TOMBSTONE, Ariz. (AP) – At least 100 volunteers registered by Friday afternoon for a monthlong effort to patrol the Mexican border for illegal immigrants and smugglers, an organizer of the project said.

The idea, according to organizers of the Minuteman Project, is for the volunteers to fan out across 23 miles of the San Pedro Valley to watch the border and report any illegal activity to federal agents – an exercise that some law enforcement authorities and others fear could lead to vigilante violence.

Many of the volunteers were recruited over the Internet and some plan to be armed.
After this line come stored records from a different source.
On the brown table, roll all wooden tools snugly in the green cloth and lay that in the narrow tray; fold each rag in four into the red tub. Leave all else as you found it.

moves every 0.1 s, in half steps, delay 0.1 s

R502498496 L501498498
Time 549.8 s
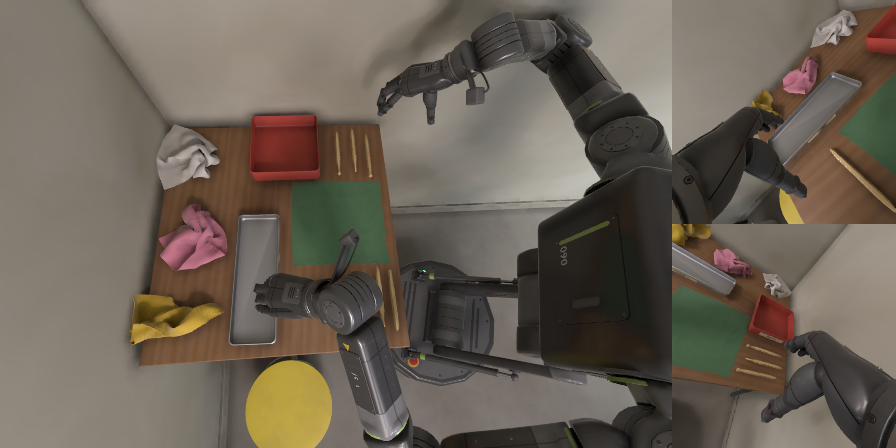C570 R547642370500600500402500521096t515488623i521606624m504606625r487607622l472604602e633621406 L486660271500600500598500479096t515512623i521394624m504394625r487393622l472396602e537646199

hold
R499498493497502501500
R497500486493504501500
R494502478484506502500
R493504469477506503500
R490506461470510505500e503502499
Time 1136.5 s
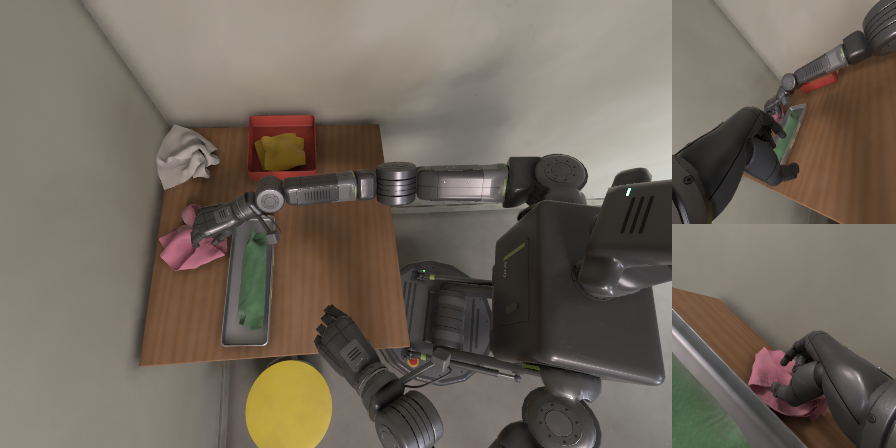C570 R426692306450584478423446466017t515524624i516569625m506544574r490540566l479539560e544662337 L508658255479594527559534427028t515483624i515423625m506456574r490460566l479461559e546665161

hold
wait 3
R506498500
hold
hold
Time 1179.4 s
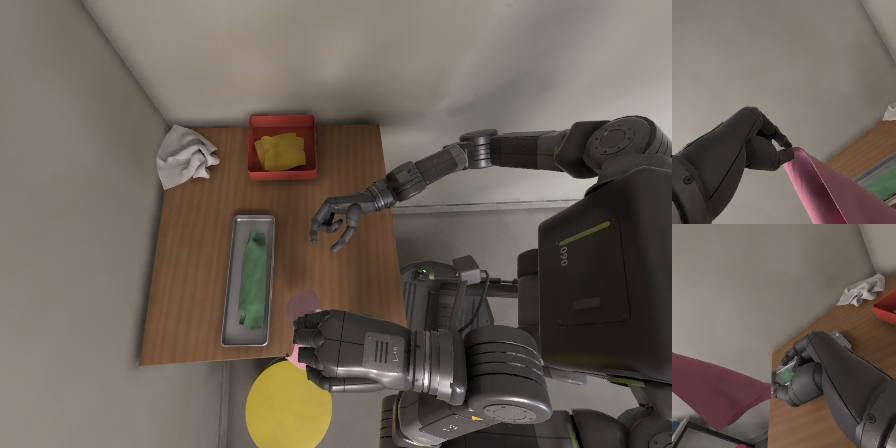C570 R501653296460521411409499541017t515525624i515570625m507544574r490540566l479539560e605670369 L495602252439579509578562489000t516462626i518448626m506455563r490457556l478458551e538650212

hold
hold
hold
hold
Rallies and orientation for the volunteers are planned over the weekend; the patrols are to begin on Monday.

Organizers originally said the Minuteman Project would draw upward of 800 participants, drawing skepticism from human rights activists and authorities who have seen similar efforts flop in the past.

Jim Gilchrist, a retired accountant from Aliso Viejo, Calif., who organized the project, said at least 100 volunteers had registered and dozens more were in town. There was no immediate way to independently verify the count.

Volunteers had been expected to keep arriving throughout the day, and it was difficult to distinguish them from counter-protesters and the merely curious.

The project is intended partly to draw attention to illegal immigration along the Arizona-Mexico border, considered the most vulnerable stretch of the 2,000-mile southern border. Of the 1.1 million illegal immigrants caught by the Border Patrol last year, 51 percent crossed into the country at the Arizona border.

Some people in this town nearly 30 miles north of the Mexican border, best known as the site of the 1881 shootout at the OK Corral, eagerly awaited the volunteers’ arrival as a way to boost the local economy.

Human rights activists expressed concern that the volunteers may abuse immigrants or get into violent confrontations with smugglers.

Robert Ordway said he was volunteering in response to the federal government’s admonition to be vigilant following the Sept. 11 terrorist attacks.

“The newspapers and the TV cameras are hoping something will go wrong and somebody will get hurt or somebody will do something stupid and that will draw attention,” said Ordway, from nearby Sierra Vista. “That ain’t going to happen. We’re not here to do that. We are here to support the Border Patrol, support the laws of the country and that’s what we’re after.